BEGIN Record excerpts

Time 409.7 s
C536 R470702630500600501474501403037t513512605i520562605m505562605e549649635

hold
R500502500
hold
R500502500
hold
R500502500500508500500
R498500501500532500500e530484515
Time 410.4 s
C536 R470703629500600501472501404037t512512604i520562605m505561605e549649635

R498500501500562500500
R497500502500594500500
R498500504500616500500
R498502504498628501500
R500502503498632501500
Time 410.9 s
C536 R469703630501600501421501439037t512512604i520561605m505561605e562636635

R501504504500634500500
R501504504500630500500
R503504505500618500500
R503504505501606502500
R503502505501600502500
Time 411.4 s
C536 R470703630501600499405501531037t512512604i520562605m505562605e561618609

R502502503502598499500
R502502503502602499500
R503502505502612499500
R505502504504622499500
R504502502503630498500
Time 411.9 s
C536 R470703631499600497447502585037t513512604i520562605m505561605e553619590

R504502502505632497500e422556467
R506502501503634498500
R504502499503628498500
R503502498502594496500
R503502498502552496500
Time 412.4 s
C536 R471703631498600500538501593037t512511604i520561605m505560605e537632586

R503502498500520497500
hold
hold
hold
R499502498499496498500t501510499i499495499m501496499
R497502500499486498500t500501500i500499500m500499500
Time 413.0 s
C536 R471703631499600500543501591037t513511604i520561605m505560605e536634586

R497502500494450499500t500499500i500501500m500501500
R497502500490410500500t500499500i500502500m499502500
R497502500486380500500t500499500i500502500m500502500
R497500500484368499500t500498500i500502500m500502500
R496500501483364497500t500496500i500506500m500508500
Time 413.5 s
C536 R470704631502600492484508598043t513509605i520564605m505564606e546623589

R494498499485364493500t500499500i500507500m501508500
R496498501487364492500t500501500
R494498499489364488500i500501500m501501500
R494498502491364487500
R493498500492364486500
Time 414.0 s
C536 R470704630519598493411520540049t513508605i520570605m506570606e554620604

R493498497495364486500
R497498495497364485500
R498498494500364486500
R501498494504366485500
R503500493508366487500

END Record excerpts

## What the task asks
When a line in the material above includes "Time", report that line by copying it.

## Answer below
Time 409.7 s
Time 410.4 s
Time 410.9 s
Time 411.4 s
Time 411.9 s
Time 412.4 s
Time 413.0 s
Time 413.5 s
Time 414.0 s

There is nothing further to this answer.